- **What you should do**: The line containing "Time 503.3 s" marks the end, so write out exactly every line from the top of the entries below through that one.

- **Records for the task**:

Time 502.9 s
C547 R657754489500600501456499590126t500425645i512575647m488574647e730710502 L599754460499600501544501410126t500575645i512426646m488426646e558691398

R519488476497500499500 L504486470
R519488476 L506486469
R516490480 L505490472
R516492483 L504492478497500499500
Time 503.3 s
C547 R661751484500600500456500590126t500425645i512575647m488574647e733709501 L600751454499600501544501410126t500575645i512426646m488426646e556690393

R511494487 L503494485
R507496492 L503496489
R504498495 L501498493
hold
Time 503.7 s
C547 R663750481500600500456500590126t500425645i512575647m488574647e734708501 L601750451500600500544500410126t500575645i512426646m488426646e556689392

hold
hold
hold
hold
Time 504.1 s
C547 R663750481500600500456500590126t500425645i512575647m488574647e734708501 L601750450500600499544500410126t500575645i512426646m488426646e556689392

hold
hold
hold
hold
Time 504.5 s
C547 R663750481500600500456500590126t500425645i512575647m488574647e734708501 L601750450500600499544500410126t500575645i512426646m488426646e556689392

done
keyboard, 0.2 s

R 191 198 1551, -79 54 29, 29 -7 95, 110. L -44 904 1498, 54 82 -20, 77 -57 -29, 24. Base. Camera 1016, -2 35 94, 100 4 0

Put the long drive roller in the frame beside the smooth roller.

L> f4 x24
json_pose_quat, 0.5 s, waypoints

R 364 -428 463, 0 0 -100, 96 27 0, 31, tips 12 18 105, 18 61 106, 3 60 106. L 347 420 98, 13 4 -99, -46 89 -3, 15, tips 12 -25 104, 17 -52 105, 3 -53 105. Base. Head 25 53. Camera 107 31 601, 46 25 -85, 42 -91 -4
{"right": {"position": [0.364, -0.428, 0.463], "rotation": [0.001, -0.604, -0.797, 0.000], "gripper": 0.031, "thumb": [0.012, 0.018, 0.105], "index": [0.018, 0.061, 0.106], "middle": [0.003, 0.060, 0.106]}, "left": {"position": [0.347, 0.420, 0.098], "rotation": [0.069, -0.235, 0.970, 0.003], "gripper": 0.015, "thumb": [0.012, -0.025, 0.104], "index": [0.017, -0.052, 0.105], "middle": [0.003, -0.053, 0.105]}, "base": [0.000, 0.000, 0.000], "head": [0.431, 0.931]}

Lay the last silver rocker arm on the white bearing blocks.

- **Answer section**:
Time 502.9 s
C547 R657754489500600501456499590126t500425645i512575647m488574647e730710502 L599754460499600501544501410126t500575645i512426646m488426646e558691398

R519488476497500499500 L504486470
R519488476 L506486469
R516490480 L505490472
R516492483 L504492478497500499500
Time 503.3 s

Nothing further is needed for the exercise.